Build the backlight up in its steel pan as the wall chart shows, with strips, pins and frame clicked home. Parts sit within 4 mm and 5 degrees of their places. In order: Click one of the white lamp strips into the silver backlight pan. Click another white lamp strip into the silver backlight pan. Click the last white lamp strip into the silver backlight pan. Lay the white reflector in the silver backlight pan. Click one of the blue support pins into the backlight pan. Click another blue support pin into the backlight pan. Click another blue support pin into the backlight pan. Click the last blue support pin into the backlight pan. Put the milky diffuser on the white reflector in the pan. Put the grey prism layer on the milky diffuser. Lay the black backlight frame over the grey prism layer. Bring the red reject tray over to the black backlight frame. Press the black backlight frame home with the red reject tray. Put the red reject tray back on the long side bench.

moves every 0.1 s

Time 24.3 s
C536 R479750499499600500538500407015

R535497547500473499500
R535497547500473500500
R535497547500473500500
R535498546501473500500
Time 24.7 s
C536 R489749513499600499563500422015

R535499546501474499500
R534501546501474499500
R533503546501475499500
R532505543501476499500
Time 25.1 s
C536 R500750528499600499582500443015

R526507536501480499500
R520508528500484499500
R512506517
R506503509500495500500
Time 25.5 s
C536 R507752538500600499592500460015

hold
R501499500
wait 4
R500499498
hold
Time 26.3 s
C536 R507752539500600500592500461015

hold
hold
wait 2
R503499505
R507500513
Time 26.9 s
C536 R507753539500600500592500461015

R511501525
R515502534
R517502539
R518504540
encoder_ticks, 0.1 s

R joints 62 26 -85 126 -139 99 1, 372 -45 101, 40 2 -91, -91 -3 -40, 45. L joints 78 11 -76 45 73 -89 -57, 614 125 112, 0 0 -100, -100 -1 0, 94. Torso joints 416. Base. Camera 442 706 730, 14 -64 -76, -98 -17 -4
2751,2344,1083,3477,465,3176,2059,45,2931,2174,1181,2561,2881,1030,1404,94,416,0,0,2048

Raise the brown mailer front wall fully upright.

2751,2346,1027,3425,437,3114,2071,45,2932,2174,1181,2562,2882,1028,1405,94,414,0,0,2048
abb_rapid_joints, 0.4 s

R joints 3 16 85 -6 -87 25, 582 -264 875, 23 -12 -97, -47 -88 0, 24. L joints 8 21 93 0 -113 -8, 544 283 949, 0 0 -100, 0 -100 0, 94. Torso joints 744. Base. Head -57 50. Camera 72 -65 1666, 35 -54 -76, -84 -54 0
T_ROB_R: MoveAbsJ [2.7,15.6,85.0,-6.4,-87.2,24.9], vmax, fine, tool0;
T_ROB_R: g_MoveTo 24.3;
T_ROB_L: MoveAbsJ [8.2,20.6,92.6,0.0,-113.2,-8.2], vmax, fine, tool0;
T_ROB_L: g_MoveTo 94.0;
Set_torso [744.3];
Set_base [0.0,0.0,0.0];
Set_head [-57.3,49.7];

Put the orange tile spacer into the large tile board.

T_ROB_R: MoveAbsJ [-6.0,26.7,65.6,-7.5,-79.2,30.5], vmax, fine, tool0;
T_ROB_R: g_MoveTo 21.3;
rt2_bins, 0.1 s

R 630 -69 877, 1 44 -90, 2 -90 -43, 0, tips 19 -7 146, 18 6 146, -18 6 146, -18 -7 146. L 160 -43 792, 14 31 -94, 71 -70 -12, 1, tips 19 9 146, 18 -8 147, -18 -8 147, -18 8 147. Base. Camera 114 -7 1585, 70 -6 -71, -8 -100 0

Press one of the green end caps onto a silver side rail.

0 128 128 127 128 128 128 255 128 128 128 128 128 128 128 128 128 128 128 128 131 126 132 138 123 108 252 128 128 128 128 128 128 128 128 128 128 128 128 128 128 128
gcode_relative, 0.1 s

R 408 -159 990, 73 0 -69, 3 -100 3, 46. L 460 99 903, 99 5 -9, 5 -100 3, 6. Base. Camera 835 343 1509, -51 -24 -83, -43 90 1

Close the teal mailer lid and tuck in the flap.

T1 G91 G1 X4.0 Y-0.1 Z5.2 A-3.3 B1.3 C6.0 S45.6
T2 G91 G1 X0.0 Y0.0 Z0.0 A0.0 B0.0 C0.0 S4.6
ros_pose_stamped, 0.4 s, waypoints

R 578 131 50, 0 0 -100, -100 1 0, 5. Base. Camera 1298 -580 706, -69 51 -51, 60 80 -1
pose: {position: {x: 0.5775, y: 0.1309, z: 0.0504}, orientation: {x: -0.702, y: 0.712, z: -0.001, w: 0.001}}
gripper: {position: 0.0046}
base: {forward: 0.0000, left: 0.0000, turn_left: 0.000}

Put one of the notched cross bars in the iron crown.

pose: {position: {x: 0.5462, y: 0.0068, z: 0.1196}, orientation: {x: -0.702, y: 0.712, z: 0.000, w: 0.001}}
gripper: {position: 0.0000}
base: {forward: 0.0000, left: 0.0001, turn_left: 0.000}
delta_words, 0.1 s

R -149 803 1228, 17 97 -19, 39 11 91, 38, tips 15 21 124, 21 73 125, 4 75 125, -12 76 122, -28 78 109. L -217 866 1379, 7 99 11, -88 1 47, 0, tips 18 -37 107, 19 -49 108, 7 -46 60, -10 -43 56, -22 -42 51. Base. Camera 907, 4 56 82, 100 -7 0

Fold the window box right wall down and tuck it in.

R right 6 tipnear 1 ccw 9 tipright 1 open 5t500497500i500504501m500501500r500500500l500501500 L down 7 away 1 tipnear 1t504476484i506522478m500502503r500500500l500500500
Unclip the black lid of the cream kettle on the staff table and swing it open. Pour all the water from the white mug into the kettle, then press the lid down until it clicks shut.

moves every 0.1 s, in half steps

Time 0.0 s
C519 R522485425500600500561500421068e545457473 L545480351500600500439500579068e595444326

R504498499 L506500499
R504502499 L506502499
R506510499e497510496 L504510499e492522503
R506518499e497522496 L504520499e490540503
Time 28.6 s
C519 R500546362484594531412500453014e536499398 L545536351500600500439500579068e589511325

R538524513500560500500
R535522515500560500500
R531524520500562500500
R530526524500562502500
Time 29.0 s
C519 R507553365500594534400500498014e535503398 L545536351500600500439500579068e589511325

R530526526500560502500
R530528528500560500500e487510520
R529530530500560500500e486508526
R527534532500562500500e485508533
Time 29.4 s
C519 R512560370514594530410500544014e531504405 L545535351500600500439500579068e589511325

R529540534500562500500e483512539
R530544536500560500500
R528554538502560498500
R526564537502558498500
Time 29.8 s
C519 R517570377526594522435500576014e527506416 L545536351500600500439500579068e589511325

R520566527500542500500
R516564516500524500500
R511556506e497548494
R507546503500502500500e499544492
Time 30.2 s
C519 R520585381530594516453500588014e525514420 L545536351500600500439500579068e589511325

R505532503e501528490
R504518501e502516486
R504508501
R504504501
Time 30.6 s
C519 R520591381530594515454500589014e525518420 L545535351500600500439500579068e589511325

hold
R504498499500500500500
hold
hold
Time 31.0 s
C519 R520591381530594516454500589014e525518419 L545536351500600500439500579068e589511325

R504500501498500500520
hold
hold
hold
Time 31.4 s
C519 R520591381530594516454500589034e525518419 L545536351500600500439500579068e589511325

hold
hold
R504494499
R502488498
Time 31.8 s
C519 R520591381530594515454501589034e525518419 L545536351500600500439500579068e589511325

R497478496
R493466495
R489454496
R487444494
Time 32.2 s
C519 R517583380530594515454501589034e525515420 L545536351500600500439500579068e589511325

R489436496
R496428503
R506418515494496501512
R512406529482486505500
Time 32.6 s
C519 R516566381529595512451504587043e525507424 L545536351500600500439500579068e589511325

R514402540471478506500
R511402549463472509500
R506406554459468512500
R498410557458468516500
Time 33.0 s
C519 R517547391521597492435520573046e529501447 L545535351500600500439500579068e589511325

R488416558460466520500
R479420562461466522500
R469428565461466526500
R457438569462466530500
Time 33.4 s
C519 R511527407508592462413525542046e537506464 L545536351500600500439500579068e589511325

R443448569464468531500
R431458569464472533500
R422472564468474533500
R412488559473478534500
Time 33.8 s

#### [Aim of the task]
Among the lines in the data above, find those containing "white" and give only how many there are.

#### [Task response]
2